Open-World Deepfake Attribution via Confidence-Aware Asymmetric Learning
Haiyang Zheng 1,2, Nan Pu 1,2, Wenjing Li , Teng Long 1,2, Nicu Sebe 1, Zhun Zhong
Published on arXiv
2512.12667
Output Integrity Attack
OWASP ML Top 10 — ML09
Key Finding
CAL achieves new state-of-the-art on both known and novel forgery attribution, significantly reducing the performance gap between known and novel types versus prior OW-DFA methods like CPL
CAL (Confidence-Aware Asymmetric Learning)
Novel technique introduced
The proliferation of synthetic facial imagery has intensified the need for robust Open-World DeepFake Attribution (OW-DFA), which aims to attribute both known and unknown forgeries using labeled data for known types and unlabeled data containing a mixture of known and novel types. However, existing OW-DFA methods face two critical limitations: 1) A confidence skew that leads to unreliable pseudo-labels for novel forgeries, resulting in biased training. 2) An unrealistic assumption that the number of unknown forgery types is known *a priori*. To address these challenges, we propose a Confidence-Aware Asymmetric Learning (CAL) framework, which adaptively balances model confidence across known and novel forgery types. CAL mainly consists of two components: Confidence-Aware Consistency Regularization (CCR) and Asymmetric Confidence Reinforcement (ACR). CCR mitigates pseudo-label bias by dynamically scaling sample losses based on normalized confidence, gradually shifting the training focus from high- to low-confidence samples. ACR complements this by separately calibrating confidence for known and novel classes through selective learning on high-confidence samples, guided by their confidence gap. Together, CCR and ACR form a mutually reinforcing loop that significantly improves the model's OW-DFA performance. Moreover, we introduce a Dynamic Prototype Pruning (DPP) strategy that automatically estimates the number of novel forgery types in a coarse-to-fine manner, removing the need for unrealistic prior assumptions and enhancing the scalability of our methods to real-world OW-DFA scenarios. Extensive experiments on the standard OW-DFA benchmark and a newly extended benchmark incorporating advanced manipulations demonstrate that CAL consistently outperforms previous methods, achieving new state-of-the-art performance on both known and novel forgery attribution.
Key Contributions
- Identifies confidence skew as a critical failure mode in existing OW-DFA methods, where models assign unreliably low confidence to novel forgery types, creating a negative pseudo-label feedback loop
- Proposes CAL framework with CCR (dynamically re-weights sample losses by normalized confidence to shift focus from high- to low-confidence novel samples) and ACR (asymmetrically calibrates confidence separately for known vs. novel classes via selective high-confidence learning)

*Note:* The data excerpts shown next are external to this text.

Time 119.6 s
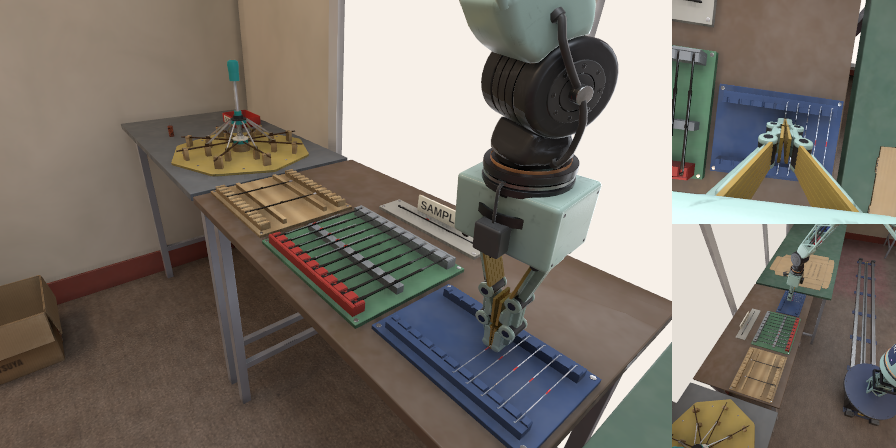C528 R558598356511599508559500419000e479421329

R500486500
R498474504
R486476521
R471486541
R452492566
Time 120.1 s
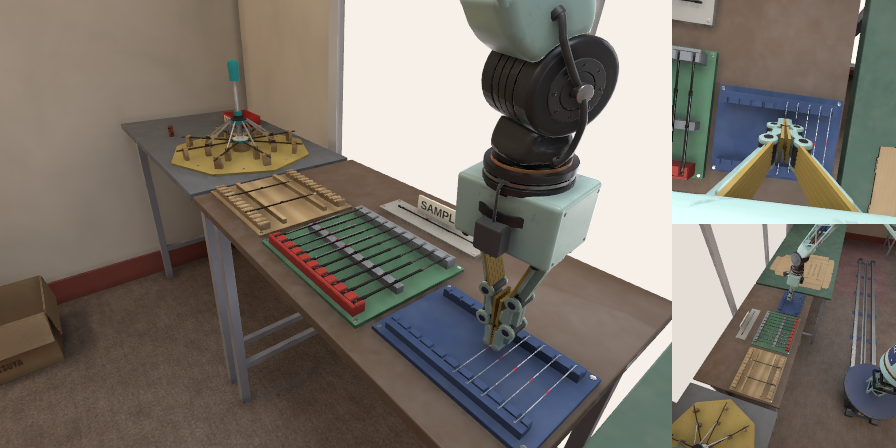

- Introduces Dynamic Prototype Pruning (DPP) that automatically estimates the number of novel forgery types via coarse-to-fine prototype merging, eliminating the unrealistic a priori assumption about the count of unknown categories
🛡️ Threat Analysis
Directly addresses AI-generated content detection and attribution — proposes novel architecture (CAL with CCR, ACR, DPP components) to detect and attribute synthetic facial images to their specific forgery model type, including unknown novel forgery types in an open-world setting.